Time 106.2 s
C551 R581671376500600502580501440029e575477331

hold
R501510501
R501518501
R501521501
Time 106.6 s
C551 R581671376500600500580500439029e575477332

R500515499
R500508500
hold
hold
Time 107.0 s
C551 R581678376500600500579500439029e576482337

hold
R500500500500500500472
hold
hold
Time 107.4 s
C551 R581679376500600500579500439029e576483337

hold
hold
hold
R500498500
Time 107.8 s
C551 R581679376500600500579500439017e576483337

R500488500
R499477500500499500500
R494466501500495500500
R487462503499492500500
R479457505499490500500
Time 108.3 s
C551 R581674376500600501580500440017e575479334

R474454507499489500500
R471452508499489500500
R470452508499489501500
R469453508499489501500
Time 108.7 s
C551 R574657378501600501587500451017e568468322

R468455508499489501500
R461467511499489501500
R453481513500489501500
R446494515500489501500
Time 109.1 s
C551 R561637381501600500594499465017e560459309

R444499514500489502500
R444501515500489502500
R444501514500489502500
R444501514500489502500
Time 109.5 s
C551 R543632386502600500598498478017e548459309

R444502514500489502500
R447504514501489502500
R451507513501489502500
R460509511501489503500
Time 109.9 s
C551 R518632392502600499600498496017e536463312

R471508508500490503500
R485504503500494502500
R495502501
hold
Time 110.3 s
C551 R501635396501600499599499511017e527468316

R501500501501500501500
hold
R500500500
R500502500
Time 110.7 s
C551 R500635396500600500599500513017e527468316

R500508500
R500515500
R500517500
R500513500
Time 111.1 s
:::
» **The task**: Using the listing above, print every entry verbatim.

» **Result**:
Time 106.2 s
C551 R581671376500600502580501440029e575477331

hold
R501510501
R501518501
R501521501
Time 106.6 s
C551 R581671376500600500580500439029e575477332

R500515499
R500508500
hold
hold
Time 107.0 s
C551 R581678376500600500579500439029e576482337

hold
R500500500500500500472
hold
hold
Time 107.4 s
C551 R581679376500600500579500439029e576483337

hold
hold
hold
R500498500
Time 107.8 s
C551 R581679376500600500579500439017e576483337

R500488500
R499477500500499500500
R494466501500495500500
R487462503499492500500
R479457505499490500500
Time 108.3 s
C551 R581674376500600501580500440017e575479334

R474454507499489500500
R471452508499489500500
R470452508499489501500
R469453508499489501500
Time 108.7 s
C551 R574657378501600501587500451017e568468322

R468455508499489501500
R461467511499489501500
R453481513500489501500
R446494515500489501500
Time 109.1 s
C551 R561637381501600500594499465017e560459309

R444499514500489502500
R444501515500489502500
R444501514500489502500
R444501514500489502500
Time 109.5 s
C551 R543632386502600500598498478017e548459309

R444502514500489502500
R447504514501489502500
R451507513501489502500
R460509511501489503500
Time 109.9 s
C551 R518632392502600499600498496017e536463312

R471508508500490503500
R485504503500494502500
R495502501
hold
Time 110.3 s
C551 R501635396501600499599499511017e527468316

R501500501501500501500
hold
R500500500
R500502500
Time 110.7 s
C551 R500635396500600500599500513017e527468316

R500508500
R500515500
R500517500
R500513500
Time 111.1 s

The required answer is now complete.